KUPANG — Analis Fungsi Pelaksanaan dan Pengembangan UMKM KI & Syariah KPw BI NTT Reyza Lisembina B menyatakan kesiapan menjadi eksportir harus dibangun bertahap, mulai dari kualitas produk hingga kemampuan memenuhi kebutuhan pembeli. Menurutnya, pelatihan ini membekali peserta dengan pemetaan pasar, penyusunan harga dan penawaran komersial, manajemen risiko pembayaran, komunikasi dan negosiasi bisnis, serta penguatan profil usaha, katalog produk, pemasaran digital, dan export pitching.
"Menjadi eksportir bukan proses yang terjadi dalam waktu singkat, tetapi dibangun melalui kesiapan produk, ketepatan membaca pasar, konsistensi memenuhi standar, serta keberanian untuk terus belajar dan membuka jejaring baru," kata Reyza di Kupang, NTT, Kamis.
Ekspor NTT Turun 10,62 Persen pada Semester I 2026
Penguatan daya saing UMKM menjadi penting seiring perkembangan perdagangan luar negeri NTT. Berdasarkan data BPS, nilai ekspor NTT pada Januari-Juni 2026 mencapai 32,03 juta dolar AS, turun 10,62 persen dibandingkan periode yang sama 2025.
Meski demikian, neraca perdagangan NTT masih mencatat surplus 29,78 juta dolar AS. Angka tersebut menunjukkan produk daerah tetap memiliki pangsa di pasar internasional, meski menghadapi tekanan permintaan.

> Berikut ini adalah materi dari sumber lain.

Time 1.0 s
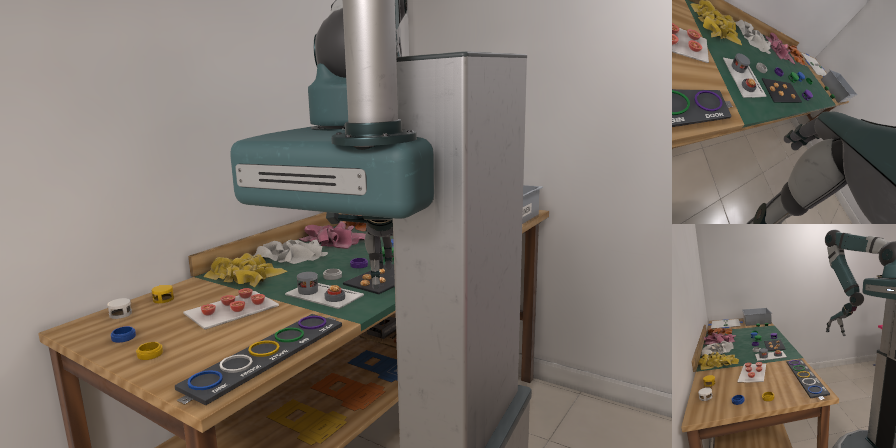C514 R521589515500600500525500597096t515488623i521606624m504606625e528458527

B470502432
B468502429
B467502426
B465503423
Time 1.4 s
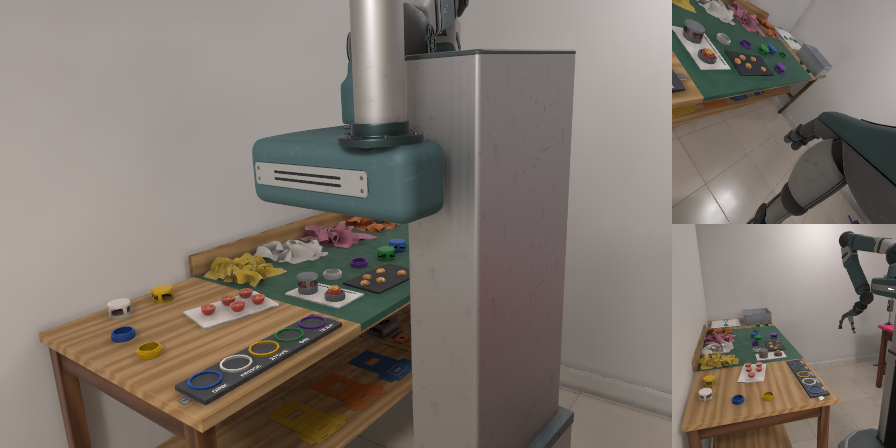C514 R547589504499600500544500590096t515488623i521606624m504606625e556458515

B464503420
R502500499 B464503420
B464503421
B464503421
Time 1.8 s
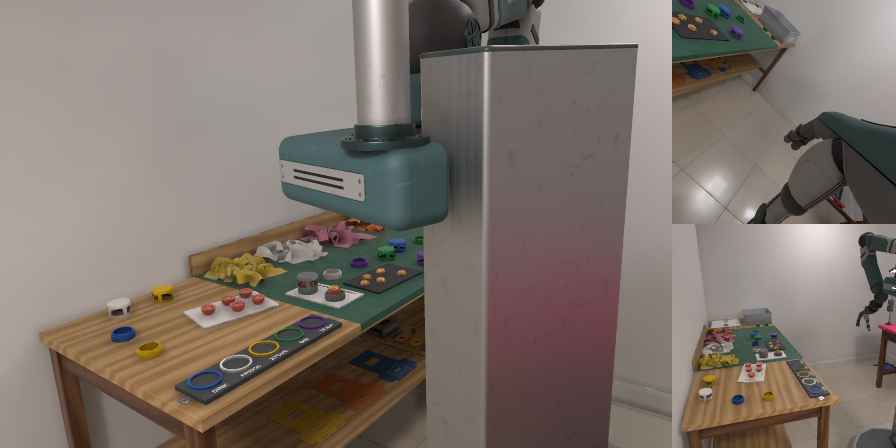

Materi Pelatihan: dari Pemetaan Pasar hingga Export Pitching
Bootcamp menyasar pelaku usaha yang dinilai siap naik kelas. Dari 98 UMKM yang mendaftar, sekitar 50 UMKM terpilih mengikuti pelatihan untuk mematangkan rencana ekspor mereka.

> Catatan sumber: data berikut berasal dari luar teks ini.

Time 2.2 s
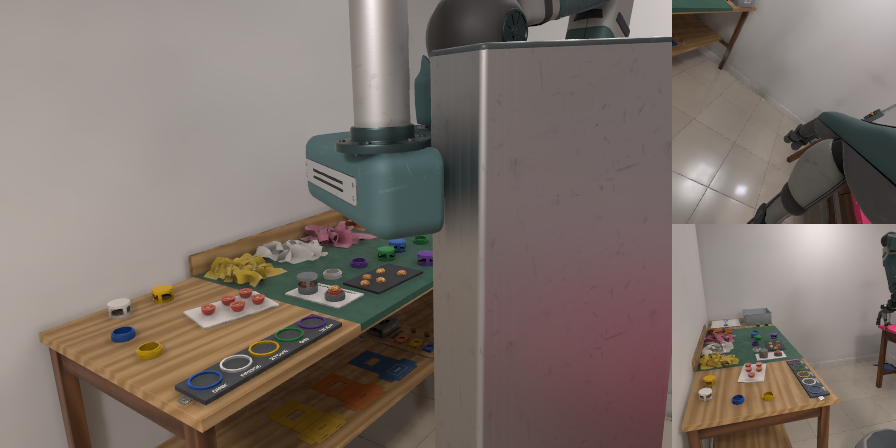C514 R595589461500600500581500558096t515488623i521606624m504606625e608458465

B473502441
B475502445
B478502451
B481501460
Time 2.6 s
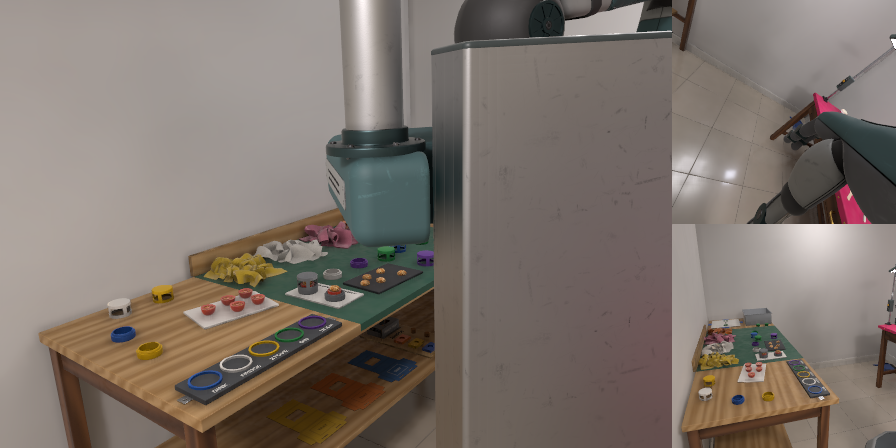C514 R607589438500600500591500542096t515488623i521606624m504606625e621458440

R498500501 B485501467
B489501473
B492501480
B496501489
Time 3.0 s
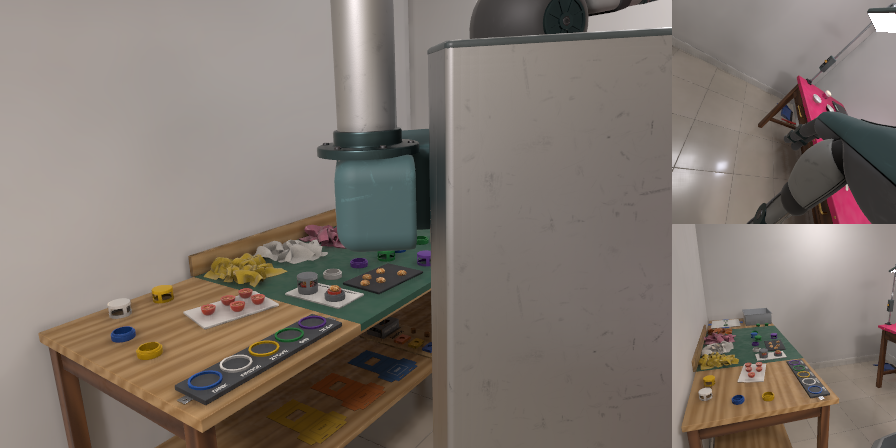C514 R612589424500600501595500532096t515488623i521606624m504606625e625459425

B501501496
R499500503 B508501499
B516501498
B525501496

Materi yang diberikan mencakup pemetaan pasar tujuan, penyusunan harga dan penawaran komersial, manajemen risiko pembayaran, komunikasi dan negosiasi bisnis, penguatan profil usaha, katalog produk, pemasaran digital, hingga export pitching. Peserta diharapkan memiliki target pasar, materi penawaran, dan rencana tindak lanjut yang lebih siap.
Business Matching Disiapkan di Flobamorata Creative Expo 2026
Kegiatan ini menjadi bagian dari persiapan menuju business matching ekspor dalam Flobamorata Creative Expo (FCE) 2026 pada Oktober mendatang. Forum tersebut menjadi ajang mempertemukan UMKM NTT dengan calon pembeli dari luar negeri.
Kepala Dinas Perindustrian dan Perdagangan Provinsi NTT Zet Sony Libing menilai kolaborasi BI dan Pemprov NTT penting untuk memperluas akses pasar produk unggulan daerah ke pasar internasional.
"NTT memiliki produk unggulan yang berpotensi menjangkau pasar internasional. Potensi ini perlu didukung dengan kualitas yang konsisten, kapasitas produksi yang memadai, serta pemahaman terhadap kebutuhan pasar tujuan," katanya.
Zet berharap penguatan kapasitas tersebut membuat UMKM NTT lebih siap membangun kemitraan usaha sekaligus menindaklanjuti peluang ekspor secara berkelanjutan. Pelatihan ini menjadi tahap awal sebelum peserta terjun langsung ke forum bisnis pada Oktober nanti.